I...really really appreciate you going out of your way like that to help me. Really, I do. But I...really like having a service like Emby, Plex, or Jellyfin. I like seeing the posters and backdrops and other organizational aspects.

Really, the only thing I want in this case is the ability to connect to my NAS through the local network within the file manager and transfer files between it and my computer.

If you mostly use GOG, have you considered Heroic? It's a launcher that can run games from Epic and GOG (and maybe others?), and it integrates WINE/Proton with it, so most of the time you just push play and it works. I've tried a few games with it and it seems to work well.

It's not the one you mentioned, but it has a decent interface.

I have not actually! I may actually try that! Does it allow me to install games via offline backup installers?
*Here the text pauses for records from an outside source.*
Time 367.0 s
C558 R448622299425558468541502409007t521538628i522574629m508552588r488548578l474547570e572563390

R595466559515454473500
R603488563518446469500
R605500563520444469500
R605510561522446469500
That's how I generally install my GOG games.

No worries. I think most distros have a GUI interface to configure WireGuard. Look in the network settings to put in your keys and whatnot. If you do it that way, everything will probably work better together. Likewise for adding a network share to your NAS, though it'll probably be in the file picker.

Then again, maybe it's something else. I remember being new to Linux and things not working until I reinstalled. It's easy to forget a step, especially if you're not really sure what you're doing.

Yeah, I understand how VPNs work, and yet I don't know what the hell WireGuard even does or how it works. Then, again, I've never looked it up....

..................I should probably do that.

Anyway, good luck!

Thanks!

[–] sugar_in_your_tea@sh.itjust.works 2 points 9 months ago (1 children)

I really like having a service like Emby

And that's totally fine. Linux should work just fine for that setup, I'm just not very familiar with it.

Next time you're booted into Linux, try the network drive thing again, maybe it'll work better. I'm guessing you missed a checkbox or something to reconnect after a reboot.

If you still have issues, I can try the GUI with my NAS, which should be similar enough to help. Just let me know what distro and desktop environment you're running and what didn't work.

Does it allow me to install games via offline backup installers?

I think so? I know there's a way to import games, which I think works with an installer. Give it a shot!

WireGuard

WireGuard is just the built-in Linux kernel support for VPNs. The main alternative is OpenVPN, which runs as a regular program and generally has worse performance and VPN providers can be finicky about which clients work properly.

So if a VPN service offers WireGuard, prefer that and things will probably work more smoothly.

Next time you're booted into Linux, try the network drive thing again, maybe it'll work better. I'm guessing you missed a checkbox or something to reconnect after a reboot.

Perhaps...

Problem is I don't have Linux installed anymore. After my switching attempt catastrophically failed last time, I (reluctantly) reinstalled Windows.

WireGuard is just the built-in Linux kernel support for VPNs. The main alternative is OpenVPN, which runs as a regular program and generally has worse performance and VPN providers can be finicky about which clients work properly.

So if a VPN service offers WireGuard, prefer that and things will probably work more smoothly.

Oh! That makes sense. I can't remember if ProtonVPN offers WireGuard support for Linux... I know it does for Windows.